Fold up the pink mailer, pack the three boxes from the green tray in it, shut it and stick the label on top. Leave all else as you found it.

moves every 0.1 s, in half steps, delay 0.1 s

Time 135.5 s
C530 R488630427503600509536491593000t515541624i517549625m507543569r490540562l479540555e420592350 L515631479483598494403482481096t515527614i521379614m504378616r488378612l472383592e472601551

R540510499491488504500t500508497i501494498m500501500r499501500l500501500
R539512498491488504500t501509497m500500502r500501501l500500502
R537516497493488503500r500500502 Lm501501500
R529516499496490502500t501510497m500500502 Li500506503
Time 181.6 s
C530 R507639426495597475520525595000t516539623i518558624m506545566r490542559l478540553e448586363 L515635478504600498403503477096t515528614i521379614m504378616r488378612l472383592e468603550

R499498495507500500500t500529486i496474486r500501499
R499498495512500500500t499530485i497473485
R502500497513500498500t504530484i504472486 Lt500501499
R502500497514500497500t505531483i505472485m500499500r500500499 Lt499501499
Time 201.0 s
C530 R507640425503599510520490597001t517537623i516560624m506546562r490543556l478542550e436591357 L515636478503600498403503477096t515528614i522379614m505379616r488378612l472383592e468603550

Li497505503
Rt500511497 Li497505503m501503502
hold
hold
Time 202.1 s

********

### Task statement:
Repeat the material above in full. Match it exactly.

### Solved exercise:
Fold up the pink mailer, pack the three boxes from the green tray in it, shut it and stick the label on top. Leave all else as you found it.

moves every 0.1 s, in half steps, delay 0.1 s

Time 135.5 s
C530 R488630427503600509536491593000t515541624i517549625m507543569r490540562l479540555e420592350 L515631479483598494403482481096t515527614i521379614m504378616r488378612l472383592e472601551

R540510499491488504500t500508497i501494498m500501500r499501500l500501500
R539512498491488504500t501509497m500500502r500501501l500500502
R537516497493488503500r500500502 Lm501501500
R529516499496490502500t501510497m500500502 Li500506503
Time 181.6 s
C530 R507639426495597475520525595000t516539623i518558624m506545566r490542559l478540553e448586363 L515635478504600498403503477096t515528614i521379614m504378616r488378612l472383592e468603550

R499498495507500500500t500529486i496474486r500501499
R499498495512500500500t499530485i497473485
R502500497513500498500t504530484i504472486 Lt500501499
R502500497514500497500t505531483i505472485m500499500r500500499 Lt499501499
Time 201.0 s
C530 R507640425503599510520490597001t517537623i516560624m506546562r490543556l478542550e436591357 L515636478503600498403503477096t515528614i522379614m505379616r488378612l472383592e468603550

Li497505503
Rt500511497 Li497505503m501503502
hold
hold
Time 202.1 s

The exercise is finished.